Le transfuge avait deux épouses

Publié le 6 mai 2007 Lecture : 2 minutes.

Après trois mois de confusion, on en sait désormais un peu plus sur les conditions de la disparition, début février à Istanbul, du général iranien Ali Reza Ashgari (46 ans). Certaines informations avaient évoqué une défection organisée par les services américains et israéliens. Le fait que la femme et les enfants du général se soient volatilisés en même temps que lui semblait conforter cette thèse.
À Téhéran, la police avançait une tout autre explication : l’ancien commandant des Pasdarans, puis vice-ministre de la Défense au temps du président Mohamed Khatami, aurait été kidnappé. D’ailleurs, sa famille – à commencer par son épouse – ne tarda pas à se rendre à Istanbul pour exiger des autorités turques qu’elles accélèrent les recherches. Comment ladite famille pouvait-elle, en même temps, avoir disparu et se démener pour retrouver la victime ?
Un article du Financial Times (27 avril) a permis de dissiper le mystère : le général avait deux épouses. En « choisissant la liberté », il a laissé au pays l’« ancienne » et s’est envolé avec la « nouvelle ». Ce qui accrédite fortement la thèse de la défection, très probablement diligentée par un joint-venture CIA-Mossad. Depuis, les langues se délient à Téhéran, et l’on commence à entrevoir les vraies motivations d’Ashgari. Entre 2003 et 2005, il avait été accusé d’espionnage et de corruption et avait passé dix-huit mois en prison. Par la suite, raconte un ancien responsable, « il avait été lavé de tout soupçon, mais, psychologiquement, il était profondément perturbé ». Un de ses amis précise que c’est grâce à l’« intervention appuyée » d’Ali Shamkhani, le ministre de la Défense, qu’il avait été libéré. Un autre dirigeant iranien, qui l’avait rencontré juste avant sa disparition, confirme qu’il avait « gardé de son incarcération ressentiment et rancune ».

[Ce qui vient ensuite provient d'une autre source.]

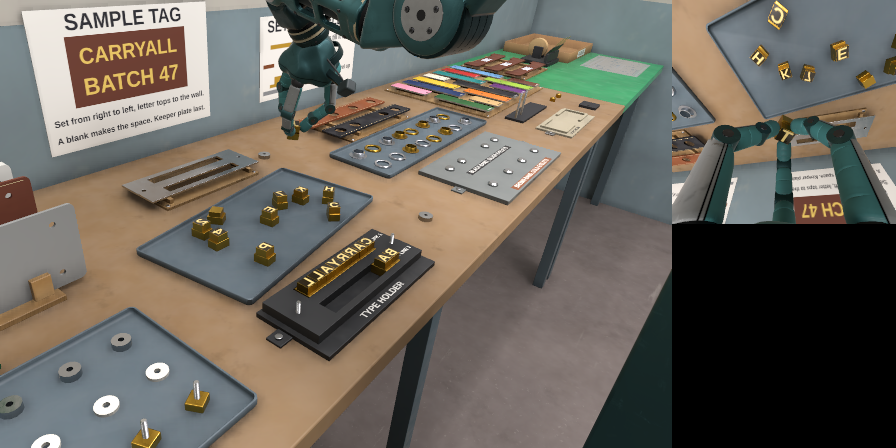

Ceux qui connaissent le général Ashgari minimisent son importance potentielle pour ses « hôtes ». Il fut, certes, un remarquable commandant des Gardiens de la Révolution, mais il n’était plus dans le coup depuis son recyclage dans le commerce de l’huile d’olive, il y a six ans. Pourtant, quelle que soit la valeur des services qu’il est susceptible de rendre à l’ennemi, les Iraniens prennent au sérieux sa défection. Après sa disparition, un ancien agent du FBI, Robert Levinson, s’est mystérieusement évanoui en Iran. il pour il ? Pas seulement : sans doute s’agit-il aussi d’une prise de gage en vue d’un troc des plus classiques dans le monde de l’espionnage : Ali Reza Ashgari contre Robert Levinson.
Aux dernières nouvelles, Condoleezza Rice, la secrétaire d’État américaine, avait, paraît-il, l’intention d’évoquer l’affaire Levinson avec son homologue iranien lors de la conférence de Charm el-Cheikh sur l’Irak, qui a commencé le 3 mai.